The sense of entitlement of the so-called secularists and politicians in their demands to monetise temple gold highlights their sense of entitlement and amnesia over the fact that when a bhakta makes a dakshina (offering) to a temple, the property is that of the deity. It no longer belongs to any single institution or individual.
Shri Ramesh opposes monetisation of temple gold in letter and spirit.
“Under Article 26 every temple can only ‘own and administer’. It cannot alienate. It should not alienate. Gold in the form of ancient coins and antique jewels meant for adornment of deities or for use during rituals cannot be used for monetisation of gold or touched in any way. Temples having huge deposits of other kinds of gold offerings can turn them into bullion and deposit them with the Reserve Bank of India in Gold Deposits where the deposit earns interest in gold.
However, these are to be decided by true trustees of the temple and not by governments. Politicians and secularists demanding such appropriation of gold do so because only Hindu and Jain temples have gold. They never open their mouths regarding real estate belonging to religious institutions because Churches and Wakfs have huge extent of such landed properties,” he says with analytical precision.
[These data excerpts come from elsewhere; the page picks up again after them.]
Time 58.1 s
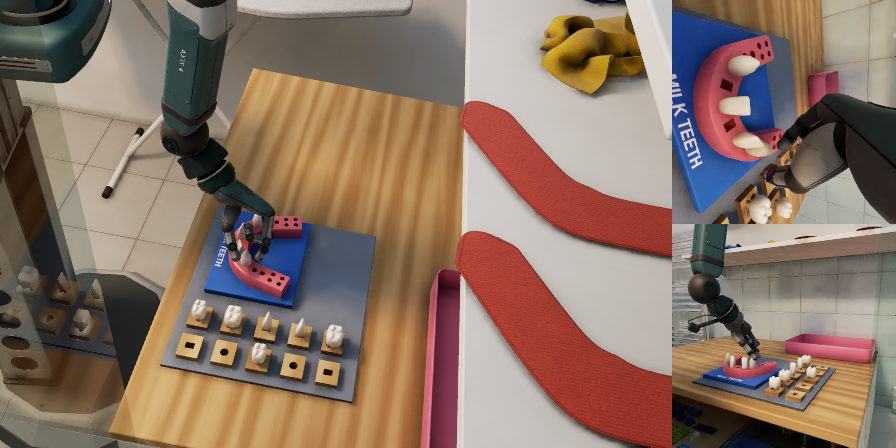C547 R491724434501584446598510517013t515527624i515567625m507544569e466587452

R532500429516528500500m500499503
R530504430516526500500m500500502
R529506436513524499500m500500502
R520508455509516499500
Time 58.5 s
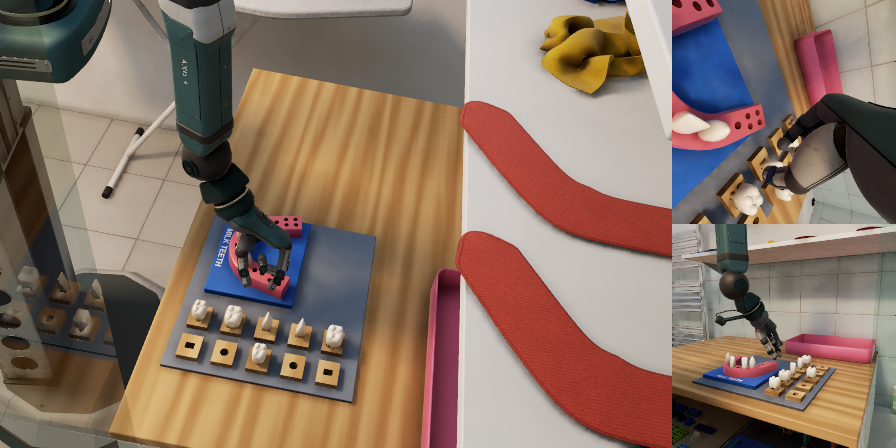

For several centuries, we, Hindus, have been slumbering like Kumbhakarna, cocooned in our self-delusions and apathy. I am reminded of the Silent Valley Movement launched by the people of Kerala to prevent the construction of a hydroelectric project on the River Kuntipuzha that flows through the Silent Valley forest in the Western Ghats. It was a participatory people’s movement which believed that it was everybody’s business (not just of activists and researchers alone) to Save Silent Valley.
We need a similar people’s movement across the Hindu society to reclaim our temples from state control. We need to converge as a community; rekindle a sense of pride in Hindu Dharmic values and reclaim what is rightfully ours. There is no unwilling victim. Victimhood disempowers – individually and collectively. Reclaiming Hindu temples is every Hindu’s responsibility. Every Hindu voice matters.